Financial hardships aside, Greek animators continue to produce interesting films in the 7th Animfest festival, Athens.

 The 7th Animfest (1-7 March 2012) has gathered a strong participation of internationally well-known films, such as Luminaris (Juan Pablo Zaramella), and the Spanish Grand Prix (Marc Solanas & Anna Riba), and its 7-part competition program is a meditative look on the current situation worldwide.

The stop-motion film Stones by the Slovakian Katarína Kerekesová was a new age opera, and a must-see tragic story of a woman torn between duty and love in a stone construction.

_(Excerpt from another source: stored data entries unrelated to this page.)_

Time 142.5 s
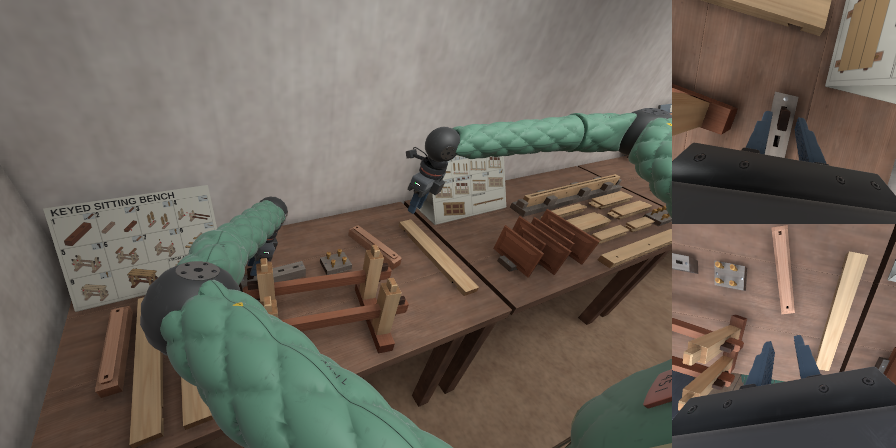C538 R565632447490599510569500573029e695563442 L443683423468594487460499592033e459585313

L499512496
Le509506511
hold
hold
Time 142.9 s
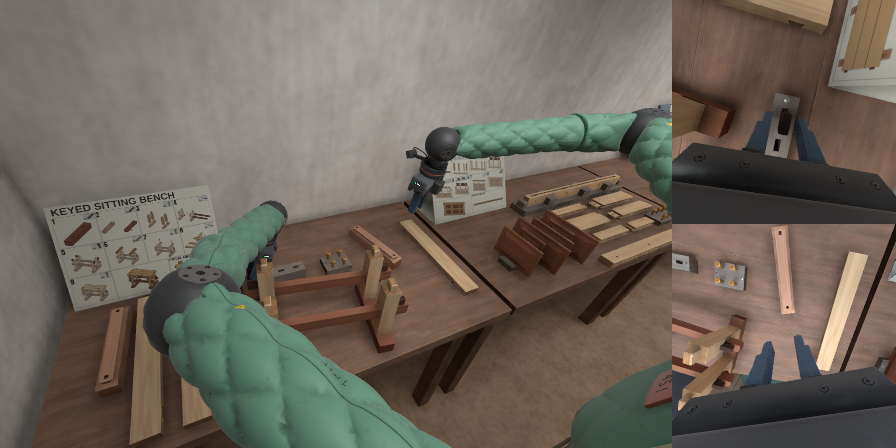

here is also a strong alliance with and a tribute to the puppet masters of the Czech Republic, from the patriach Jiri Trnka to the folk yet philosophically-minded recent work of Maur Films (look for the vivid parabole of  Reason and Luck) dir. Kristina Dufková, Vlasta Pospíšilová, David Súkup.

Greeks don't let the crisis melt their efforts. Aristarchos Papadaniel and Sophia Mandouvalou presented an extended version of their 3-year project, A Letter, A story, a courageous effort to teach kids the Greek language through vibrant animated films.

 On the other hand, the Greek competitive section features sarcasm, pure humour (and sometimes downright anger) on the current financial situation. Yet the most impressive Greek films decided to sidestep the matter altogether, and talk instead about personal-emotional issues (Dream of Living - A. Kokorikou, P. Kokkali), existence and death (Abeyance - Eleni Miltsi), and even Dali's dreams (Oneironats - Luis Santos) and Japanese folk tales (Fountain of youth - P. Rappas).

 The 7th Animfest festival concludes today (7 March) with the awards ceremony.